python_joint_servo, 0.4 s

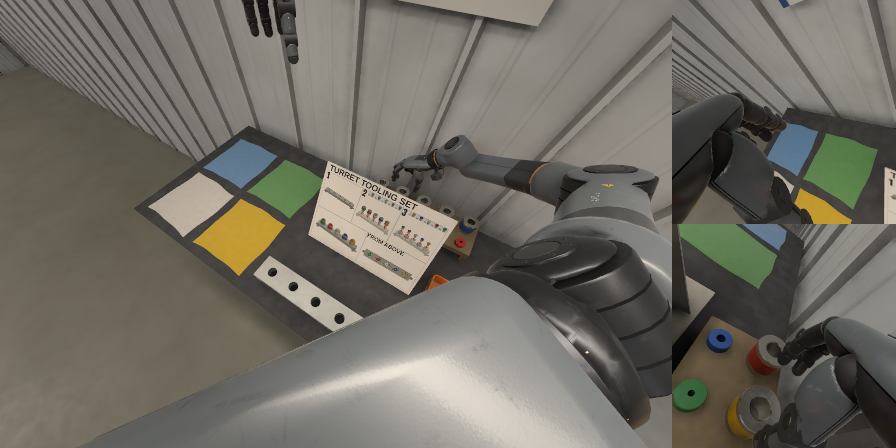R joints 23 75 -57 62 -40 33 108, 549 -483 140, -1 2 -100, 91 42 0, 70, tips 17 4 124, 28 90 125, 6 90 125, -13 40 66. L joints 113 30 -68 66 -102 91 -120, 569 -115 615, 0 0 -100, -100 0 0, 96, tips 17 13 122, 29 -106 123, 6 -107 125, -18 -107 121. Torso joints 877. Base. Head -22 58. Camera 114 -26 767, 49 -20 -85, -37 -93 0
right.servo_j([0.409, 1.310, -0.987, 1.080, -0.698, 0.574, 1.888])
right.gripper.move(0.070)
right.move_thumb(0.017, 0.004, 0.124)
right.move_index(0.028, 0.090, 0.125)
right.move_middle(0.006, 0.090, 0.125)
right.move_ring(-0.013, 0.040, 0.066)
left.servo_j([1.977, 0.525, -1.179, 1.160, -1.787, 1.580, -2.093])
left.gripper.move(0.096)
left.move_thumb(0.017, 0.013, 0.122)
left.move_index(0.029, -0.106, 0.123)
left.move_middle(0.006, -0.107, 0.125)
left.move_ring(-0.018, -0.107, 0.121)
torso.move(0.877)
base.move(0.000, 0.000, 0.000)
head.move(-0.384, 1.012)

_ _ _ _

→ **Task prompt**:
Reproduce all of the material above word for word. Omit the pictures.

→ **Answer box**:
python_joint_servo, 0.4 s

R joints 23 75 -57 62 -40 33 108, 549 -483 140, -1 2 -100, 91 42 0, 70, tips 17 4 124, 28 90 125, 6 90 125, -13 40 66. L joints 113 30 -68 66 -102 91 -120, 569 -115 615, 0 0 -100, -100 0 0, 96, tips 17 13 122, 29 -106 123, 6 -107 125, -18 -107 121. Torso joints 877. Base. Head -22 58. Camera 114 -26 767, 49 -20 -85, -37 -93 0
right.servo_j([0.409, 1.310, -0.987, 1.080, -0.698, 0.574, 1.888])
right.gripper.move(0.070)
right.move_thumb(0.017, 0.004, 0.124)
right.move_index(0.028, 0.090, 0.125)
right.move_middle(0.006, 0.090, 0.125)
right.move_ring(-0.013, 0.040, 0.066)
left.servo_j([1.977, 0.525, -1.179, 1.160, -1.787, 1.580, -2.093])
left.gripper.move(0.096)
left.move_thumb(0.017, 0.013, 0.122)
left.move_index(0.029, -0.106, 0.123)
left.move_middle(0.006, -0.107, 0.125)
left.move_ring(-0.018, -0.107, 0.121)
torso.move(0.877)
base.move(0.000, 0.000, 0.000)
head.move(-0.384, 1.012)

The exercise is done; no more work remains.